テミスは傍らの地面に突き立っていたフリーディアの剣へ手を閃かせると、怒り狂う竜のような咆哮をあげ、剣を空へと投げ放ったのだった。
◇◆◇◆◇◆◇◆◇◆
同時刻。ファント辺境。
ファントとイゼルの間にある、形の無い国境線へ向けて、一つの集団が疾駆していた。
その誰もが野党のような格好をしているものの、その動きはただの野党とは思えない程に迅く、血走った目には狂気の光を湛えている。
更には、集団の一番先頭を駆ける男の背には、身の丈ほどの大きな弓が背負われていた。
「クハッ……アハハハハハハハハハッ!!! やりましたッ! 遂にやりましたね隊長ッ!」
「お見事でしたッ!! 第一目標は殺れませんでしたが、第二目標の殺害には成功ッ!! これで……これで大手を振って変える事ができますッ!!」
そんな弓を持った男に、周囲の者達が歓喜の高笑いをあげながら言葉をかける。
「あぁ……。これで……これで漸くッ……!! ブライト様に顔向けできるッ!! あの忌まわしい小娘を逃してからの地獄……耐え抜いた甲斐があったというものだッ!!」
「申し訳ありません……。あの時俺が油断していなければ……」
先頭の男がコクリと頷いて笑みを浮かべると、そのすぐ背後を駆ける小柄な一人が小さく俯いて臍を噛んだ。
小柄な男のはだけられた胸には血のにじんだ包帯が巻かれており、彼が深い怪我を負っている事が見て取れた。
「なに……たかが記者の娘と侮っていたのは我等も同じ。あまり気負うな」
「は……はい……。ありがとうございます……隊長……」
「ま、そのせいで影の尖兵たる我等が、野に伏せ泥を啜る羽目になった訳だが……」
「っ……!! だから悪かったって! 帰ったら酒を驕るって何回も約束したろ?」
弓を背負った男の言葉に、小柄な男が安堵の声を漏らしたのも束の間、最初に高笑いをあげた男がそう囃し立てると、一団の中に賑やかな笑い声が上がった。
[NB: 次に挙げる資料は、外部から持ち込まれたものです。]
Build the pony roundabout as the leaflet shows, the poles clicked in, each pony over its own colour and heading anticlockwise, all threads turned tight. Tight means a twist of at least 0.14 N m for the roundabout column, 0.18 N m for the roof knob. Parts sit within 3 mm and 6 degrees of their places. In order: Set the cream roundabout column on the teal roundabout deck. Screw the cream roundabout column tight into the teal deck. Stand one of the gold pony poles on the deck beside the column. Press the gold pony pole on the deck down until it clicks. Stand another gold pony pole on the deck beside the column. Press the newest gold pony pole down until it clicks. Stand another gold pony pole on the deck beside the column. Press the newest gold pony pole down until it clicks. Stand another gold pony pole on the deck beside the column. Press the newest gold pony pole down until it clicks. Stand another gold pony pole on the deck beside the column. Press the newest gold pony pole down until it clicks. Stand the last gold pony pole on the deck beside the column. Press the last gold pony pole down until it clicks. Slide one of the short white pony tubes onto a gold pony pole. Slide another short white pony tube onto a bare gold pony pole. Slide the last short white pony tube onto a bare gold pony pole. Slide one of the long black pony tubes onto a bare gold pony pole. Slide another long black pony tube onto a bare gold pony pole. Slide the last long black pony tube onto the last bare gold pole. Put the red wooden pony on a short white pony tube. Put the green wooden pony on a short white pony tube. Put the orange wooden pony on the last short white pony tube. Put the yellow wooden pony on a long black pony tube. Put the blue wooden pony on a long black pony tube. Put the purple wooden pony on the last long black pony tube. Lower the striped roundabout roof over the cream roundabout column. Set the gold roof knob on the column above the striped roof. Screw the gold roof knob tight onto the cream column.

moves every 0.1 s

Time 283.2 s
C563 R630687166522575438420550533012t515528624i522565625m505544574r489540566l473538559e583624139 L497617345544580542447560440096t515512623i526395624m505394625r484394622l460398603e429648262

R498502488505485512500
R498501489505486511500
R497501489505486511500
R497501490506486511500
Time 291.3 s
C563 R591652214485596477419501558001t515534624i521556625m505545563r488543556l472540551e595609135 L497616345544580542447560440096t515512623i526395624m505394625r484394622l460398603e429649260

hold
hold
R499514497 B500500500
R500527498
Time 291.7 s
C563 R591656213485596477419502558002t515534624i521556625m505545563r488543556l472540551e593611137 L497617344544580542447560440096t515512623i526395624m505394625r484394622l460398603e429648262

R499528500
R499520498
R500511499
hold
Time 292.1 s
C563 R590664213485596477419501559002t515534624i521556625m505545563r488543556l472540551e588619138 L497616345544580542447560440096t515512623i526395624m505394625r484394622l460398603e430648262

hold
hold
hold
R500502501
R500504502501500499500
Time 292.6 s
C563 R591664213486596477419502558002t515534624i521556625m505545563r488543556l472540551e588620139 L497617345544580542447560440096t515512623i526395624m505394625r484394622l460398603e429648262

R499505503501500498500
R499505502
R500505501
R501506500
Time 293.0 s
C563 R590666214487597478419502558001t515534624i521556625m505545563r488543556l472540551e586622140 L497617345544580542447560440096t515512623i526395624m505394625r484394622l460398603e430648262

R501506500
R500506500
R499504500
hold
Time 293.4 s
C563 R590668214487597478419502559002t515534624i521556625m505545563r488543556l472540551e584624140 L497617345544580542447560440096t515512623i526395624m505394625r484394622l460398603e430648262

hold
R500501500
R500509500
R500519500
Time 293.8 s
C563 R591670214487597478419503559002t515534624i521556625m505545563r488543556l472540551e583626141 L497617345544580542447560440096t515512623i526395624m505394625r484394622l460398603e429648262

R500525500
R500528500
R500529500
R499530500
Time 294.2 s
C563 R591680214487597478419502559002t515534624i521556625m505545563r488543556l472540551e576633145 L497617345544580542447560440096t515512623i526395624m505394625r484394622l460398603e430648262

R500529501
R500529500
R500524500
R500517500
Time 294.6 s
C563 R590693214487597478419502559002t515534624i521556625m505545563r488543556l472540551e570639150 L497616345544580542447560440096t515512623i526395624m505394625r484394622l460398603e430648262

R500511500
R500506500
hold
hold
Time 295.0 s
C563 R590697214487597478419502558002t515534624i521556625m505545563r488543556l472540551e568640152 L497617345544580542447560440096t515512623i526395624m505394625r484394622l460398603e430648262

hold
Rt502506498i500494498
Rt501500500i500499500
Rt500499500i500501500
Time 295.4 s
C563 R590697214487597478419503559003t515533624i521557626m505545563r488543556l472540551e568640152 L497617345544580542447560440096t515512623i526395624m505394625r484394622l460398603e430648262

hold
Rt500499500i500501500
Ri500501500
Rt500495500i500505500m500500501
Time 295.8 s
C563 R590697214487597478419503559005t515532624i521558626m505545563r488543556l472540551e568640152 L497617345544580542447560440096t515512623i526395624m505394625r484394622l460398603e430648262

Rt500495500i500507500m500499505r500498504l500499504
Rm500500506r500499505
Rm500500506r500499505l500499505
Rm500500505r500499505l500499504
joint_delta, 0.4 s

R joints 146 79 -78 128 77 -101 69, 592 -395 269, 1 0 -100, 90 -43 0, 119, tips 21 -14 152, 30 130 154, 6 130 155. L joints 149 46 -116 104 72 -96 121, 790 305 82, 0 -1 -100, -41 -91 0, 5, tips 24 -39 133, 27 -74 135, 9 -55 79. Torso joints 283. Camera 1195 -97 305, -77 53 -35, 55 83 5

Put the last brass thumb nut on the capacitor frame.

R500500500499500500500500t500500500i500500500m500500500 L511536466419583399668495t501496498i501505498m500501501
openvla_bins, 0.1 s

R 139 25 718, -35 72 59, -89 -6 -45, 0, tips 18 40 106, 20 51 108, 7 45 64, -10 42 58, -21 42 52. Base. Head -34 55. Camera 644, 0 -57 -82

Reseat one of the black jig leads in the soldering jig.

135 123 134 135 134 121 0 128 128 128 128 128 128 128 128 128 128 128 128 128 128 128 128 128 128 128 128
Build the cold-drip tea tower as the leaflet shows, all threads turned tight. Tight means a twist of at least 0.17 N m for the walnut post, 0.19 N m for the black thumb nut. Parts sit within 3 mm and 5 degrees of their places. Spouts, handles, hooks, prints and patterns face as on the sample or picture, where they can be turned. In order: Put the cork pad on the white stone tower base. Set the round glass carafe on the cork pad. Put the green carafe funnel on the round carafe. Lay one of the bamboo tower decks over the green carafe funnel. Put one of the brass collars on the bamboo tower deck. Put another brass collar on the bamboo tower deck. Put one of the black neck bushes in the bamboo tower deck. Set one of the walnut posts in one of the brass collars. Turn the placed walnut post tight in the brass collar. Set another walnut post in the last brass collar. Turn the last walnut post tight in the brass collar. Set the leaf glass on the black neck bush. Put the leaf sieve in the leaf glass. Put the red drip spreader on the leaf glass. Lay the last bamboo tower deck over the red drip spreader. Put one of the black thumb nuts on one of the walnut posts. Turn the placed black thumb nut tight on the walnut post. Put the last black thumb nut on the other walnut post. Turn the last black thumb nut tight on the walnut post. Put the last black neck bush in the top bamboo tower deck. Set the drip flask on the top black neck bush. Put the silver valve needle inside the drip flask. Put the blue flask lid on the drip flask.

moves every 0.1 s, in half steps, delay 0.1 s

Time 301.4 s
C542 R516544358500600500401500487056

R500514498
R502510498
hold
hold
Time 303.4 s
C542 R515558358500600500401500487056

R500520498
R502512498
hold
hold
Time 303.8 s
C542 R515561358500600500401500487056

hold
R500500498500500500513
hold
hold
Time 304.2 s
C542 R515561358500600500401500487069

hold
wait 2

その様子に、隊長と呼ばれた弓を背負った男は僅かに笑みを浮かべた後、速度を緩めて足を止め、仲間達を振り返って口を開く。
「お前達。浮かれるのは良いが、帰還するまでが任務だ。総員、くれぐれも警戒を怠――」
刹那。
彼等の上空から、一筋の閃光が彼等の隊長の胸を貫くと、一振りの剣が彼の身体を地面へ縫い留める。
「ガッ……アアアアアアッッッッ……!!? こ……これはッ――!?」
「た……隊長ォォォォォォォッッッ!!!!」
その剣こそ、テミスの投げたフリーディアの剣なのだが、そんな事など知る由もない彼等の悲痛な絶叫が、辺りに響き渡ったのだった。